The missiles aren’t cheap; they run about $80,000 each. The United States sent 300 Javelin missiles to Ukraine this week and a further 180 missiles and 30 launchers back in October 2021. Kyiv first purchased 210 Javelin anti-tank missiles and 37 launchers from the United States in 2018. And more could be on the way if Russian President Vladimir Putin greenlights an invasion. 

But given the cost of air and missile defense, officials and experts argue that the Javelin still provides good bang for the buck. Though Russia has developed new armoring techniques, the weapon could deal a devastating hit to advanced battle tanks, especially with a new tandem charge that’s designed to break through even reactive armor. Current and former U.S. officials have touted the Javelin deliveries as specifically being designed to alter Putin’s calculus about a potential invasion. 

 “When you’re dealing with a potential adversary who is very much, you know, very much constrained resource-wise and doesn’t have an endless pool of front-line armor capabilities, he’s got to think about the attrition aspect pretty carefully,” said Alexander Gray, a former chief of staff on the National Security Council during the Trump administration. 

There was a major push in Ukraine after Russia’s military buildup on the border last spring to increase Javelin training and deploy more of the anti-tank missiles in the field, a Western military official familiar with the matter told Foreign Policy, who said the deployments had been previously tightly held. 

“If you get enough of those forward-placed, that’s a serious threat to your tank force,” the official said, speaking on condition of anonymity to talk candidly about Ukraine’s military capabilities. Javelins could also be effective in deterring Russian troops from built-up urban areas or serve as a last line of defense for militia forces, the official added.

And there’s a historical track record—even if the playbook is decades old—to support the idea that a plan centered around short-range air and missile defense could work against a Russian assault. Afghan mujahideen groups, with little combat training, turned CIA-provided Stinger shoulder-launched missiles into a major killer of Soviet aircraft during Moscow’s war in Afghanistan in the 1980s. Lithuania is transfering U.S.-made Stingers, with the approval of the State Department, to the Ukrainian military, a capability that could be used to restrict Russian helicopters from getting to the battlefield, though experts have cautioned that most Russian aircraft have learned to operate at higher altitudes. 

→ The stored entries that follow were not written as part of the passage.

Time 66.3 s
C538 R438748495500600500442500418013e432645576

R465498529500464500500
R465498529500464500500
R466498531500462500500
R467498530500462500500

Shoulder-fired weapons have been a major focus of U.S. military consultations with Ukraine in recent days, including for a Pentagon delegation that went to Kyiv in December to discuss air and missile defense. But some experts insist that Russia’s likely style of standoff warfare will keep its forces well out of reach of the shorter-ranged defensive weapons the West has provided Ukraine.

“Javelins and Stingers, they’re very short-range tactical solutions, and they’re not taking into account airpower, and they’re not taking into account missile strikes, and they’re not taking into account the extended ranges of Russian artillery and other weapons,” said Dara Massicot, a senior policy researcher at the Rand Corp. who studies Russian military capabilities.

The reliance on the Javelins is also a throwback to the large-scale battlefield of the late Cold War era, experts said. During the 1970s, NATO put tens of thousands of tube-launched missiles along the eastern flank of Europe—on Jeeps and on the ground–—to make the Soviet Union think twice about a tank advance beyond the Iron Curtain. 

And it has become central to Ukrainian hopes that it can turn a renewed Russian invasion into a knock-down, drag-out fight despite the apparent disparity in military might.

“The enemy will know that they do not have an advantage of unexpected incursion,” Ukrainian Defense Minister Oleksii Reznikov said in a recent statement. “That in case of crossing the border the ground will literally burn under their feet. They will not be able to cross a single bridge unimpeded, they will be met at every crossroad.”